言葉を選びながらクリニックが変わったことと、変わった先での担当医とのやりとり。そして、初診の時に受けた印象を何度通院しても拭うことが出来ず。生理的に無理なところまで来てしまったこと。
それプラス、薬が体に残ってしまうようになって辛い時があることと、一時的にとはいえ一番危うかったところは越えたらしいから、薬なしで眠れるようにしてみたいと。
眠れなくてもいいとは思っていないけれど、このまま薬に頼って眠るのは心身の両方によろしくないのと、正直それがなきゃ寝れなくなる状況になるのが怖いことも打ち明けた。
そして、薬を飲んでしまうと後から出てくる家族があたしに頼みたい用事があっても、実質、対処しきれていない現実についても。
家族に対して、アレもコレも過保護にフォローしすぎだったと自覚していた。
その上で、今後に可能なフォローについて話をする。
薬を使って眠る前に用事をすませたつもりでも、本当に全部終わったのかと不安になって朝一で不安を抱えながら起きたことがあったことも話した。
そんな話をしたところで、家族の生活がガラッと変わるわけじゃないからか、反応は思ったよりも淡々とした感じだった記憶がある。
「ママがツラくない方を選んでいいよ」
そう言われて、どうだとツラくないんだろうかと即答できる答えを持っていなかった。返したのは、苦笑いだけ。
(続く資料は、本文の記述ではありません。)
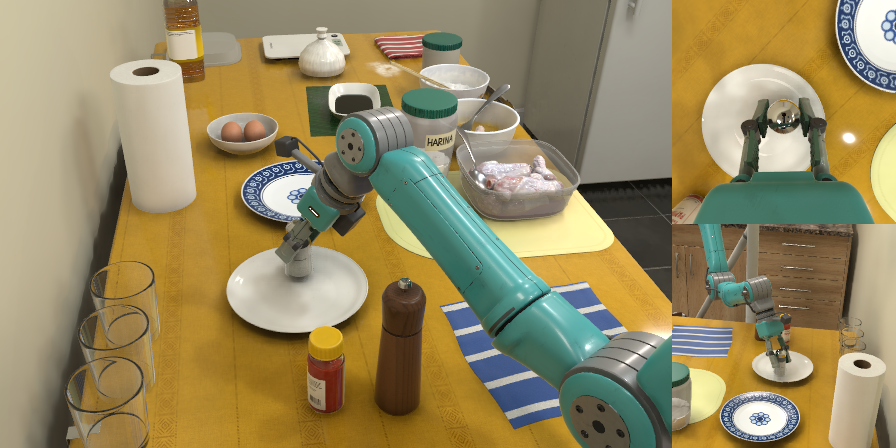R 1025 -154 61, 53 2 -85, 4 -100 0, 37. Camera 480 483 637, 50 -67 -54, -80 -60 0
みんなに話したように、自分がコトンと寝入ってしまった後の家の状態をみることが出来ないばかりに、あたしだって不安だった。子どもたちだけじゃなく。
どうすればツラくないのか、不安じゃないのかが上手く言葉に出来ない。
急に誰かが具合が悪くなったりした時にも、起こしようがないほどの状態でもあった。それだけ負担が大きい薬でもあった。
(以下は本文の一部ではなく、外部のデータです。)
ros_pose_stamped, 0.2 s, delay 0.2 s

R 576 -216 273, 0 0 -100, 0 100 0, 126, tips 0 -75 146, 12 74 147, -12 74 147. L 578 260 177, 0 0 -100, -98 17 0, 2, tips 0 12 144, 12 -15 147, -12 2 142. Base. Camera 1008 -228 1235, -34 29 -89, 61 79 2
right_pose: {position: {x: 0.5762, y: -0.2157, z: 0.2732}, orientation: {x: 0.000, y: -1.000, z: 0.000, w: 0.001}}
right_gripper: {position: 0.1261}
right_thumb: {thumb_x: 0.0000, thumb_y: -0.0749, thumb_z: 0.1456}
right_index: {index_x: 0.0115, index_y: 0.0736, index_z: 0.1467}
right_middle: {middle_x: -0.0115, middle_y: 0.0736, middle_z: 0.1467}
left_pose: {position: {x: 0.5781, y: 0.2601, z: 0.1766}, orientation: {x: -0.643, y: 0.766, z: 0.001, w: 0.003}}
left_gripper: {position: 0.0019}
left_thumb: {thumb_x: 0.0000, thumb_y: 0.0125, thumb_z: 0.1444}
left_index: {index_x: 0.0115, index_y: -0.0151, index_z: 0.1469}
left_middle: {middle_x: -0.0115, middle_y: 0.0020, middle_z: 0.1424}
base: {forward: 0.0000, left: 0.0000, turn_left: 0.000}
そういう意味での不安も解消になるならば、飲まないという選択肢も案外悪くないはずだ。
とか、思っていた。この時は。
だから、改めて伝えた。
とにかく、しばらくは薬なしで頑張ってみるからと。
ただ、もしも。もしも、どうにも出来なくなったら、違う病院に通ってみるとも。
その判断をしてから、しばし経過。ここからどんどん、状態は悪化していく。
通院を控え、どうしても寝なければマズい体調の時だけ、家族に先に話をしっかりしてから薬を使った。
それでも、片手で足りるほどの回数だったはず。
眠れなくてもそれでもいいと思ってたわけじゃない。んなわけない。
が、元々眠れていないこともあり、感覚が麻痺している事にも気づかずに“過ごせてしまっていた”んだ。
いたって普通に、家事をしたりしながら。
自転車に乗ったまま、寝ることがなくなったという程度の違いだけで。
それっぽっちで安心するにはまだ早かったのに。